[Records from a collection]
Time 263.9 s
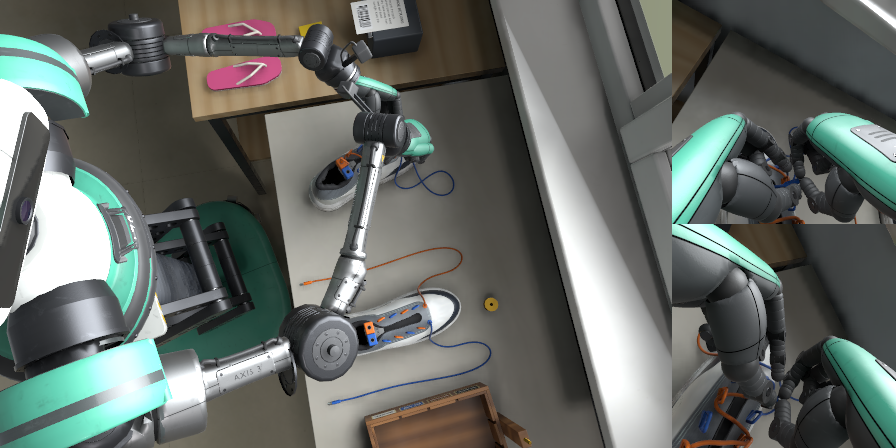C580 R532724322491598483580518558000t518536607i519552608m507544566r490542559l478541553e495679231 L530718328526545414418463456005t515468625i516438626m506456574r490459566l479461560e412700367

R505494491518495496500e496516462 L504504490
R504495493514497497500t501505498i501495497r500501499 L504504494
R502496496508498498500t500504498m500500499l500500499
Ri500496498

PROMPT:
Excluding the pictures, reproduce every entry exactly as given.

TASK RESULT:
Time 263.9 s
C580 R532724322491598483580518558000t518536607i519552608m507544566r490542559l478541553e495679231 L530718328526545414418463456005t515468625i516438626m506456574r490459566l479461560e412700367

R505494491518495496500e496516462 L504504490
R504495493514497497500t501505498i501495497r500501499 L504504494
R502496496508498498500t500504498m500500499l500500499
Ri500496498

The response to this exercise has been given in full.